In general, summarizing a column in terms of positive, negative, null, not null, zeros, blanks and their respective percentages can help provide a quick overview of the data and identify potential issues or trends.
A column can be summarized with respect to the values it contains. To summarize a given column as blank values, zeros, null, not null, positive, negative and their respective percentages, follow the steps:
- Count the total number of values (n) in the column.
- Count the number of blank values (b) in the column.
- Count the number of zero values (z) in the column.
- Count the number of null values (null) in the column.
- Count the number of not null values (n - null) in the column.
- Count the number of positive values (pos) in the column.
- Count the number of negative values (neg) in the column.
- Calculate the percentage of blank values (b/n * 100) in the column.
- Calculate the percentage of zero values (z/n * 100) in the column.
- Calculate the percentage of null values (null/n * 100) in the column.
- Calculate the percentage of positive values (pos/n * 100) in the column.
- Calculate the percentage of negative values (neg/n * 100) in the column.
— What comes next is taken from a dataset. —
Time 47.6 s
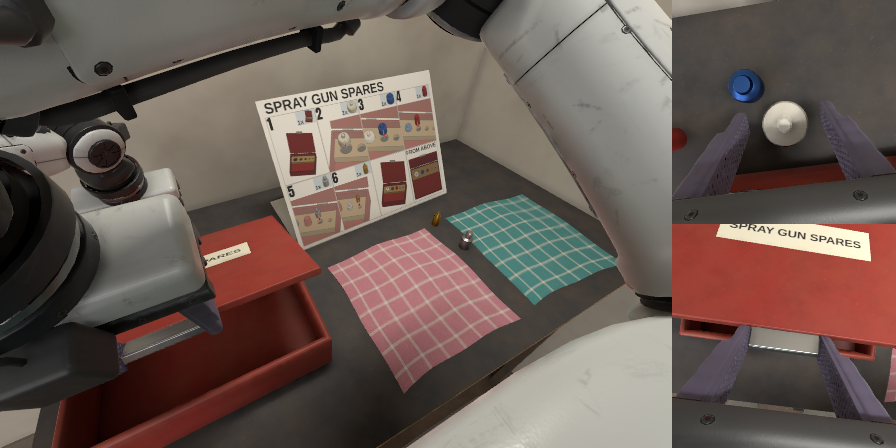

Such a summary is used for exploratory data analysis of each column in a given database and its respective table. A correlation of the columns in terms of their summary can direct us towards their dependency on each other.
TD_ColumnSummary displays the following for each specified input table column:
- Column name
- Column data type
- Count of these values:
- Non-NULL
- NULL
- Blank (all space characters) (NULL for numeric data type)
- Zero (NULL for nonnumeric data type)
- Positive (NULL for nonnumeric data type)
- Negative (NULL for nonnumeric data type)
- Percentage of NULL values
- Percentage of non-NULL values